Alexander Turgenev

Alexander Ivanovich Turgenev (Russian: Александр Иванович Тургенев, scientific transliteration Aleksandr Ivanovich Turgenev; * 27 Märzjul / April 7 1784greg in Simbirsk, .. .. † 3 Dezemberjul / December 15 1845greg in Moscow) was a Russian historian.

Career

After completing his education at a boarding Moscow University 1797-1800 Turgenev studied for qualifications for the diplomatic service from 1802 to 1804 at the Georg- August-Universität Göttingen. Already as a student he began in the Russian press to publish, then took over but soon a state agency the Ministry of Justice (1805 ) and served in succession including as Head of Department, as Secretary of State in the State Council and a member of the Commission Council for the creation of a Russian Collection of Laws. In addition to his professional commitments, he served as secretary of the Russian Bible Society and the Patriotic Society of women.

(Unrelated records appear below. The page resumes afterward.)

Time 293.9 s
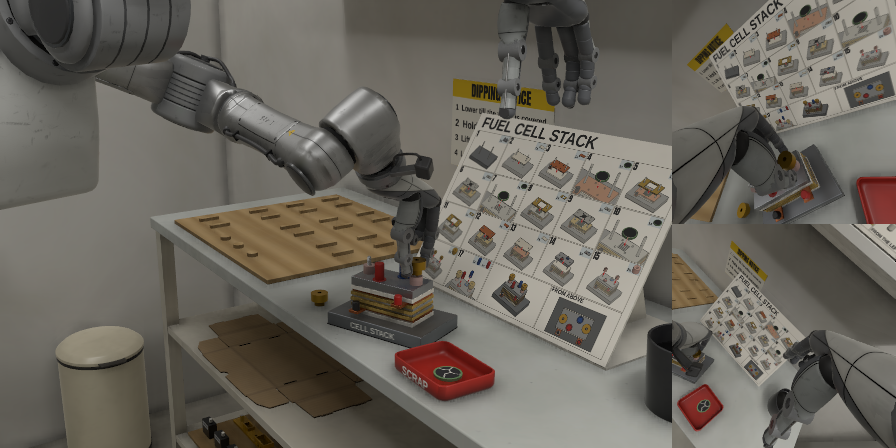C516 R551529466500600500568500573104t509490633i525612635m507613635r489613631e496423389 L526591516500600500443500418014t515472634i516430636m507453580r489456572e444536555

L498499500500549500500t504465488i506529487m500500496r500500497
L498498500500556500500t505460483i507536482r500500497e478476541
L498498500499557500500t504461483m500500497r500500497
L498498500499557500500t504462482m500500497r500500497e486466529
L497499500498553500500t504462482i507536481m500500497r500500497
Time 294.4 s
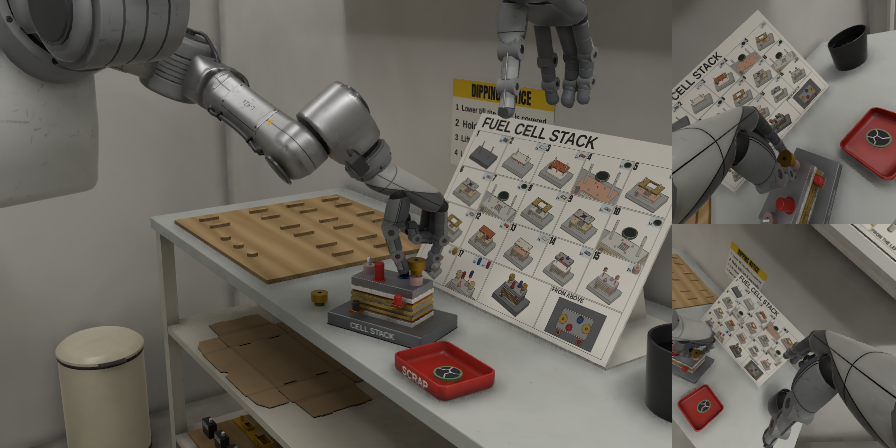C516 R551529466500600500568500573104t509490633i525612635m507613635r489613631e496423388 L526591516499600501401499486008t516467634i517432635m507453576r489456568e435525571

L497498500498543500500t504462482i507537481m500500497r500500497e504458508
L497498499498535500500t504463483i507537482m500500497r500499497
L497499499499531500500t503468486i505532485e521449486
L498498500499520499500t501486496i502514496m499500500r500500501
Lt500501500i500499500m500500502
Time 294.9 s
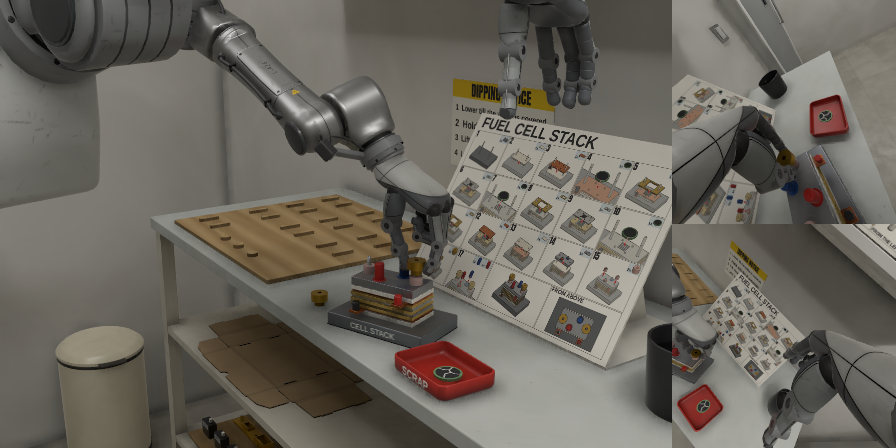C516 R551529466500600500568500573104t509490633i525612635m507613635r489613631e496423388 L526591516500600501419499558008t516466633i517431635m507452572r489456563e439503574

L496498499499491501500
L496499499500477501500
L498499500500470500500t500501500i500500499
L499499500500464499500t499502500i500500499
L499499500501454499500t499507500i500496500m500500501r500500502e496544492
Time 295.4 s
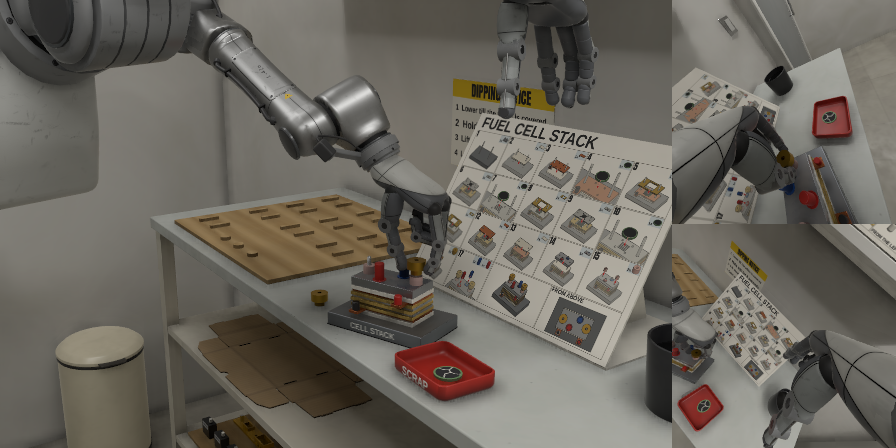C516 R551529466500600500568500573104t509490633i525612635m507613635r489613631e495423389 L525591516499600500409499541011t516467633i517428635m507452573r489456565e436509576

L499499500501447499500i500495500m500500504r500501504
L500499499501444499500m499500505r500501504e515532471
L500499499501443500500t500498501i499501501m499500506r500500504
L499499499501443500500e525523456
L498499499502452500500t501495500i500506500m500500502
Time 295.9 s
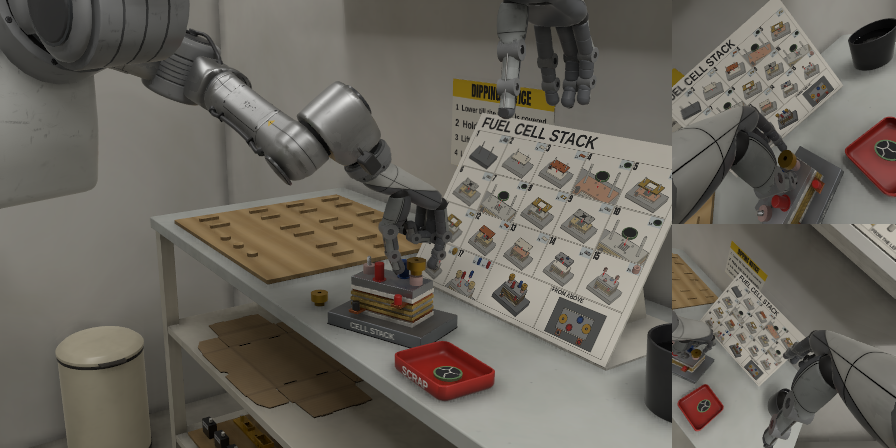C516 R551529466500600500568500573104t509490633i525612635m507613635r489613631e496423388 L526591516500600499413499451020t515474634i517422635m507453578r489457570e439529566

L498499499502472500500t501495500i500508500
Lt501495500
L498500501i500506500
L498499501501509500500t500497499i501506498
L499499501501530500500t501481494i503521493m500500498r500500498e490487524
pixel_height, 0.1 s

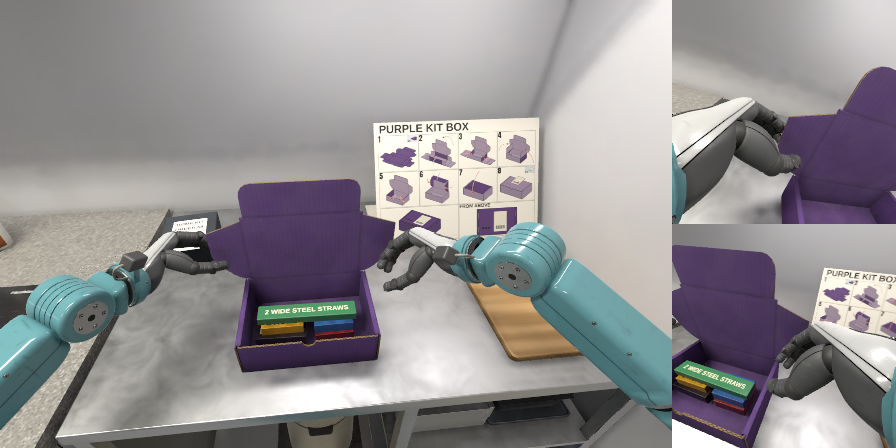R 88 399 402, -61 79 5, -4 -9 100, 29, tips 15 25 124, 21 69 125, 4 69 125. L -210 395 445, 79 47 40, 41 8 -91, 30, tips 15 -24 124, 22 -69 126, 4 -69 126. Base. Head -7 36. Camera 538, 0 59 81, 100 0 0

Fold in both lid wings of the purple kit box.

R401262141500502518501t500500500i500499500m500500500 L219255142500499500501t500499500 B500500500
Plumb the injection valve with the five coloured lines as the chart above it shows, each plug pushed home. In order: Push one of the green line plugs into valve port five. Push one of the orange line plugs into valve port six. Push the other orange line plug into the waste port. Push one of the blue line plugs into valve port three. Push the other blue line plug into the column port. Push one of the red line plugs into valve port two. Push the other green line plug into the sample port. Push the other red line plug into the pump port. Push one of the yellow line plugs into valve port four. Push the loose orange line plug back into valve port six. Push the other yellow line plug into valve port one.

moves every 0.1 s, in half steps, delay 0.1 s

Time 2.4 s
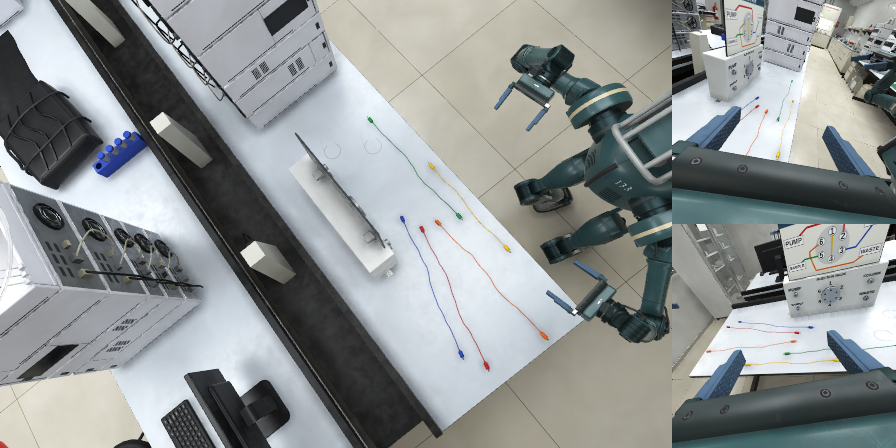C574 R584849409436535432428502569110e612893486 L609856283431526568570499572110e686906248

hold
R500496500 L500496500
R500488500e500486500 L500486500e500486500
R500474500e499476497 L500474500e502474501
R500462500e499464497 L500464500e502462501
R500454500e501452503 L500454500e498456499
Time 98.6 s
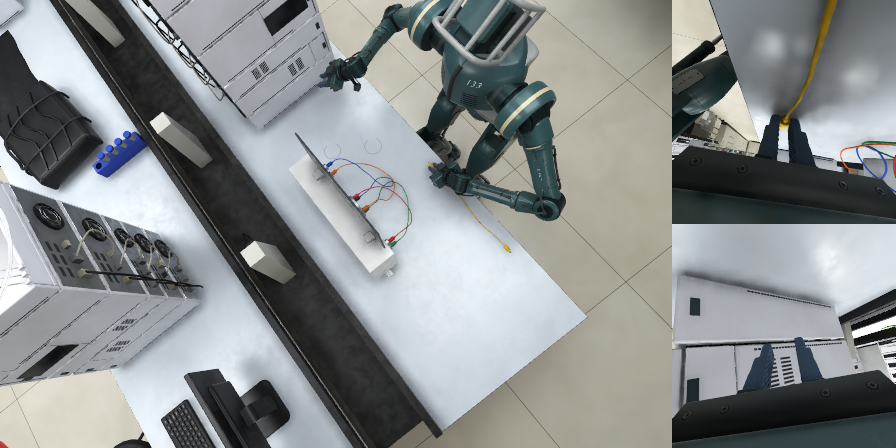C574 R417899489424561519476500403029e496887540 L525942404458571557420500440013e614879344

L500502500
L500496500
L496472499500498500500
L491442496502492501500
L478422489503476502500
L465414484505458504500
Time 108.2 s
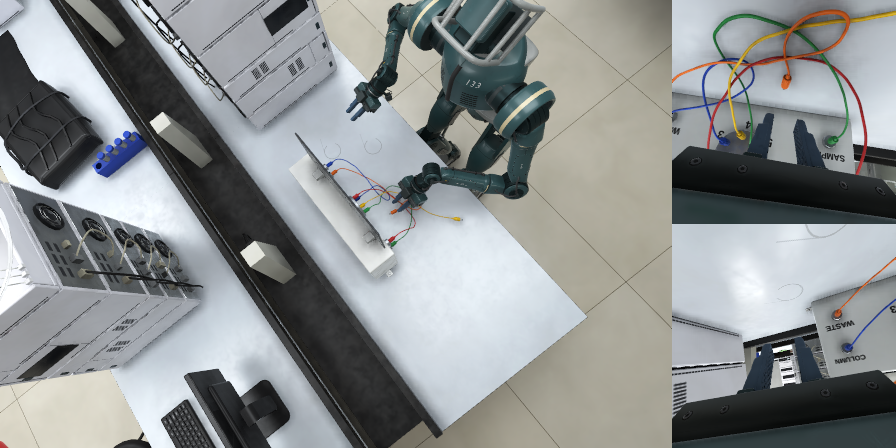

Turgenev was in contact with well-known Russian writer and one of the closest friends of the national poet Alexander Sergeyevich Pushkin. Turgenev became more and more in contrast to the repressive and increasingly obscurantist regime of Tsar Alexander I, who then dismissed him in May 1824 of all his offices; only the Commission for the Collection of Laws Turgenev was allowed to continue as a member. His overall highly successful career as a ministry official was thus definitely completed.

After 1825 Turgenev lived mostly abroad. His acquaintances included, inter alia, Goethe, Mickiewicz, Stendhal and Mérimée. After Turgenev was I, entrusted with the collection of materials on the history of Russia by Czar Nicholas I, the successor of Alexander, he began in the great libraries and archives in Western Europe systematically to search for relevant documents, which he later under the title " Historiae Russiae Monumenta ex antiquis exterarum gentium archivis et bibliothecis deprompta from AI Turgenevio " (1841-1842) presented.

Turgenews extensive travel and research activities of the years 1825 to 1845 is demonstrated not only by his extensive correspondence and his journalistic work, but also through his diaries and performed by him with great wealth of detail " Chronicle of Russians " ( Chronicles russkogo Moscow / Leningrad.: Nauka, 1964).